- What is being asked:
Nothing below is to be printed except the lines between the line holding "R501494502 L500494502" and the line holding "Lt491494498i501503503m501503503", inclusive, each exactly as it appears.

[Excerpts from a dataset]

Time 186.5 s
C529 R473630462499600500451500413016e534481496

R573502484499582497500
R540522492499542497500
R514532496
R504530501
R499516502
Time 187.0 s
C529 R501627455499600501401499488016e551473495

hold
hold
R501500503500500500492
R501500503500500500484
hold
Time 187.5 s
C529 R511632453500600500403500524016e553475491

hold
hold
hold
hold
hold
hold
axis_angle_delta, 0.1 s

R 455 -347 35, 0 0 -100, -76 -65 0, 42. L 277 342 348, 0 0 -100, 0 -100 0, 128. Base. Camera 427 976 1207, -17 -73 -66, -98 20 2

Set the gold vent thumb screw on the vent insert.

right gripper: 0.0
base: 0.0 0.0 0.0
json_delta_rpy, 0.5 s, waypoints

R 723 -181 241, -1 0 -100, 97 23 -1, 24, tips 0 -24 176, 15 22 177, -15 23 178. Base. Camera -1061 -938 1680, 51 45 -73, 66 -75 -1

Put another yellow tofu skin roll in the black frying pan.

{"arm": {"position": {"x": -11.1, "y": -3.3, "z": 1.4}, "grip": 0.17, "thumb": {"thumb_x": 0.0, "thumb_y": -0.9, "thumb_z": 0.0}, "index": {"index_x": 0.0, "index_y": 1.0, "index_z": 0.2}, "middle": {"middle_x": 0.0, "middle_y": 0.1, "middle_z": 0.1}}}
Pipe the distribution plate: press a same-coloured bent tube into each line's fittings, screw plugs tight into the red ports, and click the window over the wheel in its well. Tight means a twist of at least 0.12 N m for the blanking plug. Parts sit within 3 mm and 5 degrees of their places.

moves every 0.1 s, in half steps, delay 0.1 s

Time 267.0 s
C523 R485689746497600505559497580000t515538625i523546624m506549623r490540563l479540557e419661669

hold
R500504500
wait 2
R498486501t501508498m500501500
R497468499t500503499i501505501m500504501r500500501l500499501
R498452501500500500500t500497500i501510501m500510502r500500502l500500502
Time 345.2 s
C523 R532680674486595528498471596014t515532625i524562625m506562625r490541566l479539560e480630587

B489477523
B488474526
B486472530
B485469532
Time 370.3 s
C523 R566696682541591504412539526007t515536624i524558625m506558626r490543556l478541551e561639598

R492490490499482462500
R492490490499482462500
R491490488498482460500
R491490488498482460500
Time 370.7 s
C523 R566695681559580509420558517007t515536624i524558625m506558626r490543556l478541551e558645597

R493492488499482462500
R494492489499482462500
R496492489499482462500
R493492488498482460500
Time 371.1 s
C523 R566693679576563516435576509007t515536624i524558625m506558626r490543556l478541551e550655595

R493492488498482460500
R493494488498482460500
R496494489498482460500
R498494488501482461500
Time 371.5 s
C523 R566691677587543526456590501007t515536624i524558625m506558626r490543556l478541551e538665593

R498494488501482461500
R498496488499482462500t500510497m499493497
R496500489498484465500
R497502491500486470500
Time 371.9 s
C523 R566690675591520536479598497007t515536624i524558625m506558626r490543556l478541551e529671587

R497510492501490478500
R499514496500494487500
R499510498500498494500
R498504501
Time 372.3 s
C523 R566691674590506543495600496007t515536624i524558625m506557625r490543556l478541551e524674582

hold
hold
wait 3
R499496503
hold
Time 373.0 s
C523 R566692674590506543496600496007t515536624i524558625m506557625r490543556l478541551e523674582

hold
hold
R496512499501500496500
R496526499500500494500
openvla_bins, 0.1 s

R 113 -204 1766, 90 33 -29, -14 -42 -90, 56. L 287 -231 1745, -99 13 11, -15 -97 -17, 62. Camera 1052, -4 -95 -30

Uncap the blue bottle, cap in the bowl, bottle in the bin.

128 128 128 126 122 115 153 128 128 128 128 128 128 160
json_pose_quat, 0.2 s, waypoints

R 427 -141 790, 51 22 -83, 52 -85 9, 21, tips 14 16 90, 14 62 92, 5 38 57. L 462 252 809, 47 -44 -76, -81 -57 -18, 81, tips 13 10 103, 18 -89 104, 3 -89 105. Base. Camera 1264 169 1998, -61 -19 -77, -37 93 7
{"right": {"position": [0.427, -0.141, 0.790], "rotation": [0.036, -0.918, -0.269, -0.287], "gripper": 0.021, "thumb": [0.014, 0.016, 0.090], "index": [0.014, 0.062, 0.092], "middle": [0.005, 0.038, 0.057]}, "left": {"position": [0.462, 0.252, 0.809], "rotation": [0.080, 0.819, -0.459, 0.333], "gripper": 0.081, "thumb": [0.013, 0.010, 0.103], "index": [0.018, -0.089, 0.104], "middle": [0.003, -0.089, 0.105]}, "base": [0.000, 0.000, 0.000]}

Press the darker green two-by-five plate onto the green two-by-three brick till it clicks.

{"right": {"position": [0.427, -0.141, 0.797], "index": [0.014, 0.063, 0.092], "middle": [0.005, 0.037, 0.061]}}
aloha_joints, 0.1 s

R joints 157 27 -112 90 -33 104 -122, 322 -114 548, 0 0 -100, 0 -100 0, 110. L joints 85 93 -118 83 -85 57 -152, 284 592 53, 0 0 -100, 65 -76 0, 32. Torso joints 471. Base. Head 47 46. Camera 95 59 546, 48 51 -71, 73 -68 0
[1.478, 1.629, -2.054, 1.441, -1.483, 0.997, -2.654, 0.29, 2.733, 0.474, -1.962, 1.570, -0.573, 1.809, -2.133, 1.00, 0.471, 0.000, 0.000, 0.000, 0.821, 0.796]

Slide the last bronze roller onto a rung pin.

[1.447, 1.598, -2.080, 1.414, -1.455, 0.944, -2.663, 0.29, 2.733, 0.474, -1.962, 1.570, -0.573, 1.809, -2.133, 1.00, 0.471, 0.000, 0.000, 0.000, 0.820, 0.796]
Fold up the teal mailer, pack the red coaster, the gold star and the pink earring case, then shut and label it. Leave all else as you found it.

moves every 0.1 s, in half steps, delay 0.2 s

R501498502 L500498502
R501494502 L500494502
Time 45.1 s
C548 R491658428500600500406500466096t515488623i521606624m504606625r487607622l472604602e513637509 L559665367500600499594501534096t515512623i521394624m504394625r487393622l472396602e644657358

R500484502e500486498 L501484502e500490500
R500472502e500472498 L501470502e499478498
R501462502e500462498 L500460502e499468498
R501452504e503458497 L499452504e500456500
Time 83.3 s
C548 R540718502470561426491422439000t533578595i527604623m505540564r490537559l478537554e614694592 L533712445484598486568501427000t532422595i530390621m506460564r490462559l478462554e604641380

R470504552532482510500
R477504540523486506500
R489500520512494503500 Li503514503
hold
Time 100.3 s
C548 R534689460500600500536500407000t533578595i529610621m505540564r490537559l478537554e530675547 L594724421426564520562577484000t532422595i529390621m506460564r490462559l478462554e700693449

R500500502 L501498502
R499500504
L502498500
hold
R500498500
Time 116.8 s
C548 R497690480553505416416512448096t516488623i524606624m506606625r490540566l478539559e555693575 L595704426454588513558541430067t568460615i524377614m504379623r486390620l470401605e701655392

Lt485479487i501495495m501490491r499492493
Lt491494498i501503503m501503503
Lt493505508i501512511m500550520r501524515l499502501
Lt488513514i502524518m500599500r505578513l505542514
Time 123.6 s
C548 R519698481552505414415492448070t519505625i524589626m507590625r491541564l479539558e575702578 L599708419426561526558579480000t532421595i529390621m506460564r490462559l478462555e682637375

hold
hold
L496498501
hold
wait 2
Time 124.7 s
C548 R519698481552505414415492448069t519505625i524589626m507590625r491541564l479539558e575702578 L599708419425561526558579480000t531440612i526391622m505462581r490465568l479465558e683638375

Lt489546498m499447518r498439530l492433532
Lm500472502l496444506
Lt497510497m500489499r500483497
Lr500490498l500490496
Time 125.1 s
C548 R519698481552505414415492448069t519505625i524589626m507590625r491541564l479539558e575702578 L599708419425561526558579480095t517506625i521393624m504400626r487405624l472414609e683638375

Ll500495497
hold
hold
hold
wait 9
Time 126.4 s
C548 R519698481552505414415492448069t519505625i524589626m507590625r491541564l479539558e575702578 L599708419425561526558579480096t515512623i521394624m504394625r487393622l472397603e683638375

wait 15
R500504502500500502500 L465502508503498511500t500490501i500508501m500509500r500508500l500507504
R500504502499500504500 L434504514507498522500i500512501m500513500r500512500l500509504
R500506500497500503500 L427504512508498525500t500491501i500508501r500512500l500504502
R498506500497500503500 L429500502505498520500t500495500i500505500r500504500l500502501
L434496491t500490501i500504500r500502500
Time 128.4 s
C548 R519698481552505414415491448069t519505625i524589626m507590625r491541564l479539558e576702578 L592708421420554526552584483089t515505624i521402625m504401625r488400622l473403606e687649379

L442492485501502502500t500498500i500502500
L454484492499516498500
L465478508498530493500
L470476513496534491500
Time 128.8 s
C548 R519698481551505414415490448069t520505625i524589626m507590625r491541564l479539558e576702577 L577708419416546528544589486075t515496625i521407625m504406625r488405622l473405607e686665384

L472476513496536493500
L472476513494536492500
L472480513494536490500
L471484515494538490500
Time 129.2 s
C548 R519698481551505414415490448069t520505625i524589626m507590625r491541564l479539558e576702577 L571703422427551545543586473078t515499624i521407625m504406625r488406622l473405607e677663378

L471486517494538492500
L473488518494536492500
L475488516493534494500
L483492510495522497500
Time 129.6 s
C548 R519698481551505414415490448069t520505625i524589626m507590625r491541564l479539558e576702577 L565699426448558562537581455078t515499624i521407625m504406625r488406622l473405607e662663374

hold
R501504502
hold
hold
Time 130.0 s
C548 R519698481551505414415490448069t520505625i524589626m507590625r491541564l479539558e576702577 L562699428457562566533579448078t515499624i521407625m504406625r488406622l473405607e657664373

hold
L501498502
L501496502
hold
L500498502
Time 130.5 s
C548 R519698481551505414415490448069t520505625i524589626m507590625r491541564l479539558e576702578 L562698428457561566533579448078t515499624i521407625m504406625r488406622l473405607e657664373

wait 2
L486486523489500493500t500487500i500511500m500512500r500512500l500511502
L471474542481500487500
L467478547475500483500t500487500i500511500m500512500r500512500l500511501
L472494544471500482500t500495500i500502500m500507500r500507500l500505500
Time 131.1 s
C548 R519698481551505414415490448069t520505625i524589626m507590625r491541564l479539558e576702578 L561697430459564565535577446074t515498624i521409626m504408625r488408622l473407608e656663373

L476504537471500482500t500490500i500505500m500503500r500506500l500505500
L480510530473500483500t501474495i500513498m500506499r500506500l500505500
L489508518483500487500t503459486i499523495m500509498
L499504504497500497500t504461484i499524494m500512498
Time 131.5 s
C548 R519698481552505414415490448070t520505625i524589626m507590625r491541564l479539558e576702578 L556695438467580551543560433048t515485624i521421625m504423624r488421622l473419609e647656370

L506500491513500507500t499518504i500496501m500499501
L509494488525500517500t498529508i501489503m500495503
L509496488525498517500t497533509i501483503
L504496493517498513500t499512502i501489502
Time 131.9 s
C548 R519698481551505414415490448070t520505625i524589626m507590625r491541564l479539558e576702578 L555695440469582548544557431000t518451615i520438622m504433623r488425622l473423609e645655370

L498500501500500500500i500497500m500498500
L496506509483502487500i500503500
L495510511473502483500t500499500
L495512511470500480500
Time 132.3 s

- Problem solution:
R501494502 L500494502
Time 45.1 s
C548 R491658428500600500406500466096t515488623i521606624m504606625r487607622l472604602e513637509 L559665367500600499594501534096t515512623i521394624m504394625r487393622l472396602e644657358

R500484502e500486498 L501484502e500490500
R500472502e500472498 L501470502e499478498
R501462502e500462498 L500460502e499468498
R501452504e503458497 L499452504e500456500
Time 83.3 s
C548 R540718502470561426491422439000t533578595i527604623m505540564r490537559l478537554e614694592 L533712445484598486568501427000t532422595i530390621m506460564r490462559l478462554e604641380

R470504552532482510500
R477504540523486506500
R489500520512494503500 Li503514503
hold
Time 100.3 s
C548 R534689460500600500536500407000t533578595i529610621m505540564r490537559l478537554e530675547 L594724421426564520562577484000t532422595i529390621m506460564r490462559l478462554e700693449

R500500502 L501498502
R499500504
L502498500
hold
R500498500
Time 116.8 s
C548 R497690480553505416416512448096t516488623i524606624m506606625r490540566l478539559e555693575 L595704426454588513558541430067t568460615i524377614m504379623r486390620l470401605e701655392

Lt485479487i501495495m501490491r499492493
Lt491494498i501503503m501503503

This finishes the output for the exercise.